In Strijensas we find three defensive structures at a single location: a dike, a casemate and an air lookout tower.
The air watchtower was part of the network of lookout towers used during the Cold War. From the tower, troops could hear Russian planes that were using a low approach in an attempt to evade radar detection up to 8 kilometres away. A total of 138 of these lookout towers were built in the Netherlands from 1951 onwards. Today, there are 17 still standing, many of them in poor condition. The tower in Dordrecht is the last preserved tower in the province of Zuid Holland.

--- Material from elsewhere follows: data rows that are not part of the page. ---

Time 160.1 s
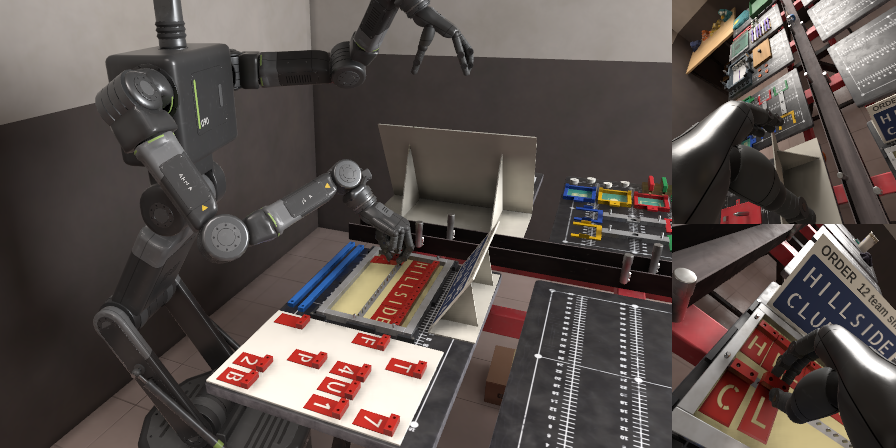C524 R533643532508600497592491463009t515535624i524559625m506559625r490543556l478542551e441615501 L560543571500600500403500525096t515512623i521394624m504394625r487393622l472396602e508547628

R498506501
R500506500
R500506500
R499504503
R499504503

It is the lowest air watchtower in the Netherlands and the only one from WWII that was built on top of a concrete casemate.
The casemate under the tower was built in 1937. It is also known as a V.I.S. (Voorschrift Inrichten Stelling) casemate. The river crossing and the Moerdijk bridges were monitored with a machine gun from the casemate. Many traces of original use can still be seen, such as the steel doors and shooting holes for the machine gun. There are even traces of impact on the outside.

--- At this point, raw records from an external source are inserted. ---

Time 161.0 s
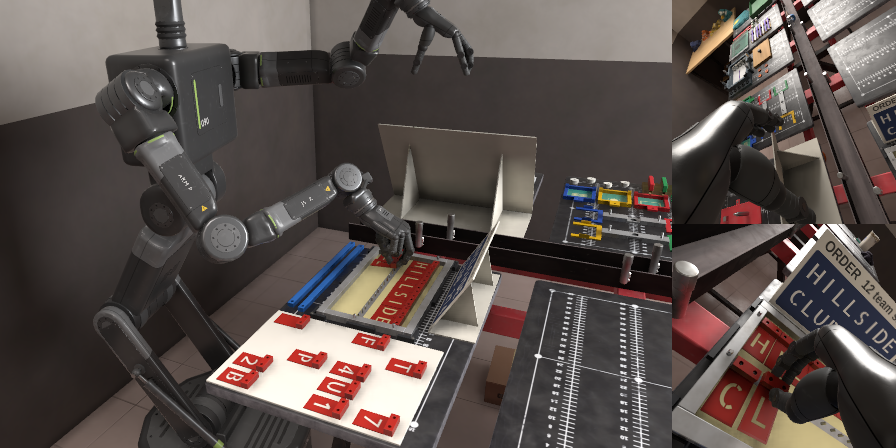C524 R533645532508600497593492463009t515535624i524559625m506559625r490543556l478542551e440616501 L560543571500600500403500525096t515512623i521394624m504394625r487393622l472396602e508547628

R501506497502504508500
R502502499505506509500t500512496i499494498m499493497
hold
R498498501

You can climb the air watchtower on Bunkerdag. There is a magnificent view of the Hollandsch Diep river crossing, the Dordtsche Kil and the Moerdijk bridges from the lookout. A large part of the Hoeksche Waard National Landscape can be seen from the other side.
Please note: visitors must climb several narrow stairways to gain entry to the casemate and tower. This location is not suitable for people with mobility problems.